Большой ум должен ослеплять, а не тускло поблескивать в ночи, как бутылочное горлышко в свете луны. Так думала моя мать. И в их любовном треугольнике – он, она и ее амбиции – он оказался третьим лишним.
Красавица и калькулятор.
И каждый вечер, стоя на балконе, завернувшись в плед, докуривая сигарету, бросая бычок в темноту, она говорила себе: «Сама виновата».
* * *
Мое рождение немного изменило схему их отношений. Мать перестала злиться на отца – и раздражение сменилось равнодушием. Женой гения она так и не стала и теперь хотела быть матерью гения. Амбиции ее всегда опережали время – и логику. Уже в четыре года меня отдали в музыкальную школу – по классу фортепиано.
«Ты будешь новым Шопеном», – шептала она, укладывая меня спать.
Но через два года клавишных пыток выяснилось, что особых музыкальных данных у меня нет – и все, на что я способен, это читать партитуры, запоминать последовательность нот, но не играть их.
Тогда мама отвела меня в секцию плавания. «Ты будешь олимпийским чемпионом». На третий день я чуть не утонул в бассейне.
К десяти годам я числился во всех возможных школах, кружках и секциях – включая кружок оригами и школу дрессировщиков перуанских альпак при цирковом училище[1]. И везде я был не к месту – как римский сестерций в горсти советских рублей.
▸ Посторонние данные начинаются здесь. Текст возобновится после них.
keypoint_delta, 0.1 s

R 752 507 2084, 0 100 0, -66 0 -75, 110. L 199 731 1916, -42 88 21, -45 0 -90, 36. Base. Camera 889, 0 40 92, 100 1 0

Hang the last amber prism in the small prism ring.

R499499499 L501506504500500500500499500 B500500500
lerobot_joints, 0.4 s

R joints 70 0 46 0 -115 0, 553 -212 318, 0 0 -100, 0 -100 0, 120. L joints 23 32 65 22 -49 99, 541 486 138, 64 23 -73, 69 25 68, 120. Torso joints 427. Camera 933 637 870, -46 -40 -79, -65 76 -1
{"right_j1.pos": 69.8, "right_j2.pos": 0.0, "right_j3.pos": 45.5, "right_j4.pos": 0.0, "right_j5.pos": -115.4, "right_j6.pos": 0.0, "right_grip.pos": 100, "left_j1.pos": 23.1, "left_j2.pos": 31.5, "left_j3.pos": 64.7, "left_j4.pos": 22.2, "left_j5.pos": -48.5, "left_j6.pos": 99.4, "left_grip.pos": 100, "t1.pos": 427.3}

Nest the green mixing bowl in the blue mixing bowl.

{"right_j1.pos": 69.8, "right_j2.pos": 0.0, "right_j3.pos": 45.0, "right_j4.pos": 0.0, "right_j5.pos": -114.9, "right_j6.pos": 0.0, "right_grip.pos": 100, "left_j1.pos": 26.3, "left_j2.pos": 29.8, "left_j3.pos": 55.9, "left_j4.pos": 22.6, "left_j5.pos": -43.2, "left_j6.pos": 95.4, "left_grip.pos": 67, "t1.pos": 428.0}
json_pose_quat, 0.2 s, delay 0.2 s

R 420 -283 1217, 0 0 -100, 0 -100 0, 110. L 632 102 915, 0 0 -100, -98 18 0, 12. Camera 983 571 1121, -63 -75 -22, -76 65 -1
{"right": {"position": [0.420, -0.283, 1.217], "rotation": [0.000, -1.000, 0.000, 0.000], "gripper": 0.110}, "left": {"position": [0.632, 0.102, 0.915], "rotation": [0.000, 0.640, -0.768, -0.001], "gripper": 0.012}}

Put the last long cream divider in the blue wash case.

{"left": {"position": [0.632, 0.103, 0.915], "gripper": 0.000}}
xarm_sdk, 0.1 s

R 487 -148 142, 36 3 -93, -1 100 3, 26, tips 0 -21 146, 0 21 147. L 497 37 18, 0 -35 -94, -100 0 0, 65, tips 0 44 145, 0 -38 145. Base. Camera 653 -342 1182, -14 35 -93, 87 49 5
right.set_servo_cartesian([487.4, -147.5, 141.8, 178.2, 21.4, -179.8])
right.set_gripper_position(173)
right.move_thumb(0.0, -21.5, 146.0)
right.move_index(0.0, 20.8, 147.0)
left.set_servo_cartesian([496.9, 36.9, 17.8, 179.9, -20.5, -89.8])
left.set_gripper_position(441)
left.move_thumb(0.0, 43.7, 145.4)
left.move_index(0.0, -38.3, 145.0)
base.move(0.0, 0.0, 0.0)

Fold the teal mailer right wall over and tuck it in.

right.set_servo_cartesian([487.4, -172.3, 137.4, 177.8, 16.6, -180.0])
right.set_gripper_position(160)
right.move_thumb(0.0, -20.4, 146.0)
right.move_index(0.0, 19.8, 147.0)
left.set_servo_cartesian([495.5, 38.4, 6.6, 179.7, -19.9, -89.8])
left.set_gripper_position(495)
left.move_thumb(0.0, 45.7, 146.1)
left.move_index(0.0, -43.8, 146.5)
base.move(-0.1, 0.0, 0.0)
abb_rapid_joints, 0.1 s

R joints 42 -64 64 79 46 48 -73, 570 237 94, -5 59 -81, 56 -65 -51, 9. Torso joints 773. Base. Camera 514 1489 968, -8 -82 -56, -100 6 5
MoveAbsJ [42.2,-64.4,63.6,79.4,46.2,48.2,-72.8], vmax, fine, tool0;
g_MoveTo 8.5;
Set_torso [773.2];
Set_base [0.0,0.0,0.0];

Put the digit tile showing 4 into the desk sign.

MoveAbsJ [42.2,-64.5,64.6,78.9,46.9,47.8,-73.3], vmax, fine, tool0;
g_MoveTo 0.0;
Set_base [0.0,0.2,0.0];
Мама отчаянно искала во мне зерно величия – и при этом очень боялась, что я буду похож на отца. А я – уже в одиннадцать лет я мог по памяти воспроизвести число «пи» до пятисотого знака после запятой, ни разу не запнувшись. Отец знал об этом и, конечно, мной гордился, но мы скрывали мой талант от мамы – к тому времени математика в ее глазах была сродни неизлечимой хвори. Она потерпела фиаско с отцом и очень боялась, что я повторю его судьбу. А я – при ней я делал вид, что ни черта не понимаю в цифрах. И получалось, что я вру сразу им обоим: маме – о том, что не похож на отца, а отцу – о том, что хочу быть похож на него.
* * *
Они всегда ругались, если речь заходила о моем будущем.
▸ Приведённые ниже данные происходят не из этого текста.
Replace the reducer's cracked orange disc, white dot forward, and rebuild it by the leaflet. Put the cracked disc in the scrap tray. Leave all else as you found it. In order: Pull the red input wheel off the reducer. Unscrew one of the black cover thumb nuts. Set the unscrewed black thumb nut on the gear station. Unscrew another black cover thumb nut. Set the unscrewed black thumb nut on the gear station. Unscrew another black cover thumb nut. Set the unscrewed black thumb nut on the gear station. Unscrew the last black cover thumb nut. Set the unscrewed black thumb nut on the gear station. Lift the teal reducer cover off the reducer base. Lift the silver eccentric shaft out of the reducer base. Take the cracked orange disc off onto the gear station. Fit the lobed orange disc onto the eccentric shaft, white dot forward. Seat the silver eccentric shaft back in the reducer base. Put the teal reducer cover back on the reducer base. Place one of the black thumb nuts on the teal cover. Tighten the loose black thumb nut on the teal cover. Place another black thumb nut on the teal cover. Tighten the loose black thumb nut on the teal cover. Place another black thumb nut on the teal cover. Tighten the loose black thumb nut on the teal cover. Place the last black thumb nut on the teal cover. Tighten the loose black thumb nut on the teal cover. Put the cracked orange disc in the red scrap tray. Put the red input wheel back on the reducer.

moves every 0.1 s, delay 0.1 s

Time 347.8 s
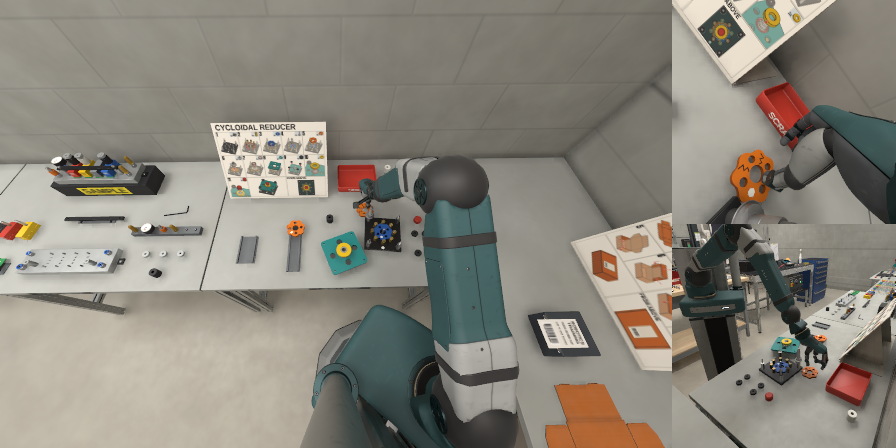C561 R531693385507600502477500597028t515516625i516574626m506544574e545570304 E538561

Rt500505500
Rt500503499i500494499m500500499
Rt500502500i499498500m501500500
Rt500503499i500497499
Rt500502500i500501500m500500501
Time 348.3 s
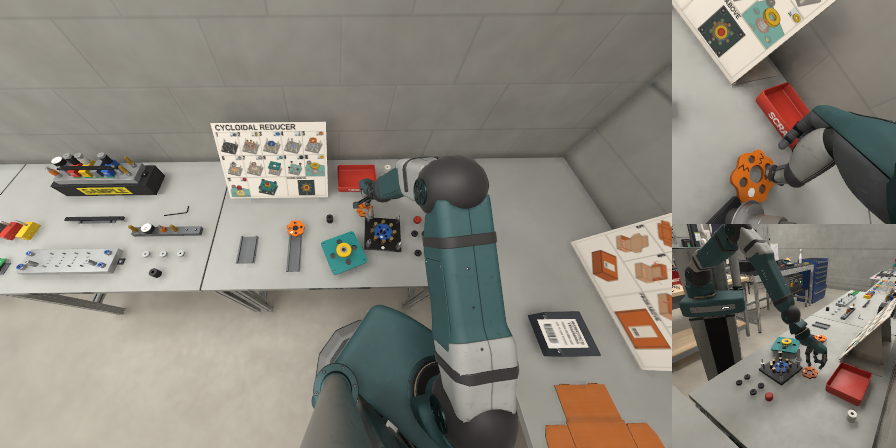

– Может, лучше спросим у него, чего он хочет? – сказал однажды отец, когда я вернулся с кружка авиамоделирования, облепленный пластиковыми деталями самолета «Ил-2, штурмовик». Мама выковыривала куски фюзеляжа у меня из волос, а отец обрабатывал растворителем пальцы, к которым были намертво приклеены бомбы и закрылки.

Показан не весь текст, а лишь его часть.